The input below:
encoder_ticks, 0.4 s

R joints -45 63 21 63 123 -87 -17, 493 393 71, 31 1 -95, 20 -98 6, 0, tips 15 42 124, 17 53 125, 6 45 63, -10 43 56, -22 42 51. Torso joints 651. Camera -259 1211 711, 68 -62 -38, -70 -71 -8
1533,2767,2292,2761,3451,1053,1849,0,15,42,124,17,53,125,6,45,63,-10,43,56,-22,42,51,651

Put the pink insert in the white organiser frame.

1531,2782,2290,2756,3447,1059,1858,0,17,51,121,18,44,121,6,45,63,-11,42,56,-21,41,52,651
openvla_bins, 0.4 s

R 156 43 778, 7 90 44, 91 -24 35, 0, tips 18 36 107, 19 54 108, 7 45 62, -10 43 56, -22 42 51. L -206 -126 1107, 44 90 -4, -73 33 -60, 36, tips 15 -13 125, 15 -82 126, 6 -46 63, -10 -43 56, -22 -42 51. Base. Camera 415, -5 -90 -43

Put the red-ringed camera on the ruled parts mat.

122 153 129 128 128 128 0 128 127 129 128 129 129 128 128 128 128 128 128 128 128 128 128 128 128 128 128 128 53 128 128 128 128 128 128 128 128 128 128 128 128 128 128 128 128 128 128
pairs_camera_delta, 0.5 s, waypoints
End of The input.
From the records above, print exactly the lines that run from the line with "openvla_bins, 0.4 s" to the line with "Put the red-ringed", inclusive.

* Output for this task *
openvla_bins, 0.4 s

R 156 43 778, 7 90 44, 91 -24 35, 0, tips 18 36 107, 19 54 108, 7 45 62, -10 43 56, -22 42 51. L -206 -126 1107, 44 90 -4, -73 33 -60, 36, tips 15 -13 125, 15 -82 126, 6 -46 63, -10 -43 56, -22 -42 51. Base. Camera 415, -5 -90 -43

Put the red-ringed camera on the ruled parts mat.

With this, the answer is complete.